Details

Identifiers
- Latin: membrana suprapleuralis
- TA98: A07.1.02.018
- TA2: 2324
- FMA: 57866

= Suprapleural membrane =

Connective tissue covering the apex of each lung

The suprapleural membrane, eponymously known as Sibson's fascia, is a structure described in human anatomy.

It is named for Francis Sibson.

==Anatomy==
It refers to a thickening of connective tissue that covers the apex of each human lung. It is an extension of the endothoracic fascia that exists between the parietal pleura and the thoracic cage. Sibson muscular part is originated from scalenus minimus muscle. Fascial part is originated from Endothoracic Fascia. It attaches to the internal border of the first rib and the transverse processes of vertebra C7. It extends approximately an inch more superiorly than the superior thoracic aperture, because the lungs themselves extend higher than the top of the ribcage.

==Clinical significance==
- The function of the suprapleural membrane is to protect the apex of the lung (as some of the part which extends outside the rib cage) and to protect the cervical fascia.

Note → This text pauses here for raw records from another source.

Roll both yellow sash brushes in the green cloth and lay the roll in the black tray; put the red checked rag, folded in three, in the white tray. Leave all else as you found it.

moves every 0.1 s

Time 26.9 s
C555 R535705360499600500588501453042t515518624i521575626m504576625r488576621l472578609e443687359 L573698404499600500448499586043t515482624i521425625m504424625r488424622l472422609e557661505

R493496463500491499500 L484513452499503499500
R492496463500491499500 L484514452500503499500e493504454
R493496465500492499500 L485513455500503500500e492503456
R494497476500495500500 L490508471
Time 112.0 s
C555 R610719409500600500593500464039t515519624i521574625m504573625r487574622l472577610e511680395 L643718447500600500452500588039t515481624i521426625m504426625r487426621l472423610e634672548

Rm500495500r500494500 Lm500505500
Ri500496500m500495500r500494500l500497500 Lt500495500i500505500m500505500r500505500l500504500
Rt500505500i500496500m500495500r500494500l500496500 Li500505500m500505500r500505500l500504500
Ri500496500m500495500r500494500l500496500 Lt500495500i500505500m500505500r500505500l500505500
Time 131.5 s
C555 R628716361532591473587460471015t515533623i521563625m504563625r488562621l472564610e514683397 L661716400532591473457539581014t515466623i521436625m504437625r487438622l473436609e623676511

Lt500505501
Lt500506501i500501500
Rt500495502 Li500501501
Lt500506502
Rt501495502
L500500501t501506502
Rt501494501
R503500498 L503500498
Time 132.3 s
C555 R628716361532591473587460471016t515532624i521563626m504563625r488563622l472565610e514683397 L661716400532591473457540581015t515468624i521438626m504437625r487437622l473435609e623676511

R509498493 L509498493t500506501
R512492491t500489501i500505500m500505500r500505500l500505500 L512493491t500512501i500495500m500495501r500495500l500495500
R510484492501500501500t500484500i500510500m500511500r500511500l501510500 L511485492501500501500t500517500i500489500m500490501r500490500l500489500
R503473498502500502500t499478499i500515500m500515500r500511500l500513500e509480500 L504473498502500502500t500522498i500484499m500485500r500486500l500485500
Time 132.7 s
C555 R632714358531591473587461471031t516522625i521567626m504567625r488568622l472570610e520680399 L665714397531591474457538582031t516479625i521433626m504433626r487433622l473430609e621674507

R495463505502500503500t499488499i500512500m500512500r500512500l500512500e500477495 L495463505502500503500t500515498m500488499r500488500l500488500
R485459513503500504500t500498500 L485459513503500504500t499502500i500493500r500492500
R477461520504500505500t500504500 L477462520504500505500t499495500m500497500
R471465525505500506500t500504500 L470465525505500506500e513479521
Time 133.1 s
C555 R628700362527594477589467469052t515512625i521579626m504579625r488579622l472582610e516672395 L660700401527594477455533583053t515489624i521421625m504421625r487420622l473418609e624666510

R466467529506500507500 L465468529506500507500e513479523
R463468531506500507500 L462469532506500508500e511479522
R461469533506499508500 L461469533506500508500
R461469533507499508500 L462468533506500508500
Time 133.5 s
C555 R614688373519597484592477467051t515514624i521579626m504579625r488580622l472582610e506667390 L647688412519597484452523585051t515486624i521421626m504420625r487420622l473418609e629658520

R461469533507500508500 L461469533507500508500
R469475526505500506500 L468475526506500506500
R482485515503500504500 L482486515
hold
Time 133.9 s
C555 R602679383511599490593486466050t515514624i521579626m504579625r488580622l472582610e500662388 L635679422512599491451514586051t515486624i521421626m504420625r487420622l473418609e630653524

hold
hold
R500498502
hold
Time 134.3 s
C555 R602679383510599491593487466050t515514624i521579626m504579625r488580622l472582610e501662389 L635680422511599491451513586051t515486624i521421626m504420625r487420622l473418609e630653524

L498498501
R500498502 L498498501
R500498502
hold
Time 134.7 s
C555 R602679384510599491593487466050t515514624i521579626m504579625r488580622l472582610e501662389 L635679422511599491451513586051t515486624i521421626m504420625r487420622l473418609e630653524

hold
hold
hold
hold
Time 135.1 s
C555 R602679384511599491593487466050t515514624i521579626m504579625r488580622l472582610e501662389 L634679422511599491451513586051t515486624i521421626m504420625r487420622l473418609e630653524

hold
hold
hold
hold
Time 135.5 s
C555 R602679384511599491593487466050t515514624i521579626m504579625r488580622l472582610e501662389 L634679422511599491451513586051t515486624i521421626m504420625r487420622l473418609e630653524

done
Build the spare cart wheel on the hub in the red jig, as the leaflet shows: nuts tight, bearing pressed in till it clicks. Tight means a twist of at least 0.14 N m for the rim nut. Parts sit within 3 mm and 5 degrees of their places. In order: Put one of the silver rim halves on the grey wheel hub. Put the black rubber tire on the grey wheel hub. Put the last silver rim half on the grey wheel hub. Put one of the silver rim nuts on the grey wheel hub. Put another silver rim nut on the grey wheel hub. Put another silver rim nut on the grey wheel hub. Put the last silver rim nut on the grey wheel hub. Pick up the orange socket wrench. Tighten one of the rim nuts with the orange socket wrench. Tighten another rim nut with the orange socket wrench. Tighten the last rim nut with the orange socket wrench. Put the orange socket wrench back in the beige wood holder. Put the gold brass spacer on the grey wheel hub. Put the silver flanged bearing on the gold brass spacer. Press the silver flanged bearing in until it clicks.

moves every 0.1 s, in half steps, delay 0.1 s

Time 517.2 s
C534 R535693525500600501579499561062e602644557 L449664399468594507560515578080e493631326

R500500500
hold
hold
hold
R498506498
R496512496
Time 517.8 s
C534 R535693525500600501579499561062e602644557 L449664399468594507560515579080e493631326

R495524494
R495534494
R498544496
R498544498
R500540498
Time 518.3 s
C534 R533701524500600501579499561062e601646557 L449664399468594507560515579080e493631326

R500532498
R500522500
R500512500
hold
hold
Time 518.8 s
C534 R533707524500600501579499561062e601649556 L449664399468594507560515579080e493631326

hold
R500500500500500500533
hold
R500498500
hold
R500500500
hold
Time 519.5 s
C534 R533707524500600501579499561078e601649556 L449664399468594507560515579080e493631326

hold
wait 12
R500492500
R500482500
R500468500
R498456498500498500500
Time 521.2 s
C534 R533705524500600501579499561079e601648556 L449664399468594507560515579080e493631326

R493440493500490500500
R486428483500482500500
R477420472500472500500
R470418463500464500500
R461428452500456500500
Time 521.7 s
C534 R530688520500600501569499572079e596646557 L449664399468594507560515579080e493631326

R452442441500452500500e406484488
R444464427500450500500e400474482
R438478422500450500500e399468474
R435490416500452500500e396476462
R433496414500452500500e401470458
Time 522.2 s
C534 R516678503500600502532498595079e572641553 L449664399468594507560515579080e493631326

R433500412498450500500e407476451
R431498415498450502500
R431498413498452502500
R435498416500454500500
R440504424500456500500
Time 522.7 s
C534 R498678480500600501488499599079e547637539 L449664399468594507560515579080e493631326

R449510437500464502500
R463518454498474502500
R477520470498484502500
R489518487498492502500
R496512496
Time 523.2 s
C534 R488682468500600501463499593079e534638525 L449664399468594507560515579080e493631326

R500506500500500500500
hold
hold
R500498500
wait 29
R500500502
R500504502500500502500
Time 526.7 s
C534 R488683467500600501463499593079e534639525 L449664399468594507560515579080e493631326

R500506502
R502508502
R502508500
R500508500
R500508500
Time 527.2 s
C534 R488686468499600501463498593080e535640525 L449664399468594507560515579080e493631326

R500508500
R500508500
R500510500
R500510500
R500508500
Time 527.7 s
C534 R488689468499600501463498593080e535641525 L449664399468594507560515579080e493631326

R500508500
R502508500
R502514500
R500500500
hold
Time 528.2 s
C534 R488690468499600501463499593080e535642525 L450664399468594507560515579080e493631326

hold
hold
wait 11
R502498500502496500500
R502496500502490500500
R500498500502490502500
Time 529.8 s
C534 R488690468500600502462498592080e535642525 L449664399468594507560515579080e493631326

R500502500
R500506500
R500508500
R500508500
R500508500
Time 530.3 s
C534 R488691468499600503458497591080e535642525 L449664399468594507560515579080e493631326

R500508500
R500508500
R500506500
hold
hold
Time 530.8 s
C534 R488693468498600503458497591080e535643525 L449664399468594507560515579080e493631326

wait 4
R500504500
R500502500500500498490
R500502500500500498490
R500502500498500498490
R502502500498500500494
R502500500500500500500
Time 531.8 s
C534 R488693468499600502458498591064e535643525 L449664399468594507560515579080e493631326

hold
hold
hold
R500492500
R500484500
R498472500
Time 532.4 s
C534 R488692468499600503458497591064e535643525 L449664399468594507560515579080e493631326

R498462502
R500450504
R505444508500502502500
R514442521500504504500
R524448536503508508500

This helps in resisting intrathoracic pressure changes therefore preventing inflation and deflation of the neck during expiration and inspiration respectively and also providing rigidity to the thoracic inlet.
- Herniation of the cervical fascia may result due to injury to suprapleural membrane.
  - "The thoracic duct traverses Sibson's Fascia of the thoracic-inlet up to the level of C7 before turning around and emptying into the left (major) duct. The right (minor duct) only traverses the thoracic inlet once."